Она совсем не огорчается, даже – ни сколечко! Доводилось видеть посмертную красоту, но здесь – благодать, торжество, победа! Кощунник он, свинья - падал и убивался, будто напоказ! Верх самости это, вот чего.

- Что, бабонька, - поклоном призвал внимание Манефы Мирон, - «Была собачина, и та растрачена?» Так ты говоришь? (сзади кто-то хихикнул). Правильно, милая, да. – Сделавшийся старейшим по Ясеневу  дед глянул предшественнице в лицо, будто дождался ответа. - Спросила с них, и мы спросим. Не сомневайся ни на вот: спросим, ещё как!
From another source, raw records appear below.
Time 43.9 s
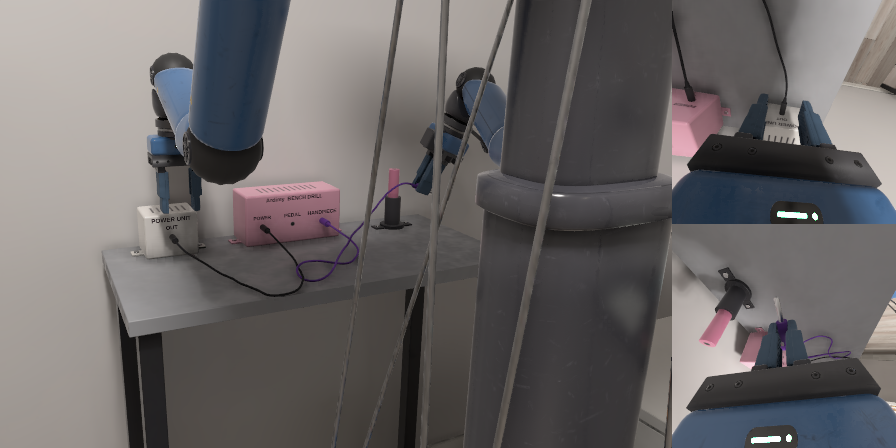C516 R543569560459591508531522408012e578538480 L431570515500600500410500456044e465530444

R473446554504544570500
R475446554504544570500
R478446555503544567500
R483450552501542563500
За всех, за всё. А помирать, бабонька, видно, каждому в свой час. Прости ты меня, глупу голову: горько показалось – с краю. Прости ради Христа, не стану больше ближних пужать. Пойду теперь. Прибраться надо тут засветло, хоть взрывчатку да энтих… погань всякую свезти. Ночью постоим, помолимся. Правильно говорю? Вот видишь? Благослови тебя, Господи.

Повернул Мирон Васильевич, чтоб уйти, и в упор воткнулся в Детинцева.

- Егорий! Ты, никак?

- я самый.

- Правда!

- Так точно, без ошибок.

- Что ж это значит? Живём, что ли?

- А ты как думал? Пусть их собачина растрачена, мы же – на своём месте.

- У меня, видишь ли, дома нету, даже схоронить неоткуда.

- И на палешах разбили?

- Почему?

- Ты же сам сказал, дома у тебя нет.

- Ну да.

-Так, разбили там?

- Чо мелешь, старый человек! Кто их на Палешь пустит!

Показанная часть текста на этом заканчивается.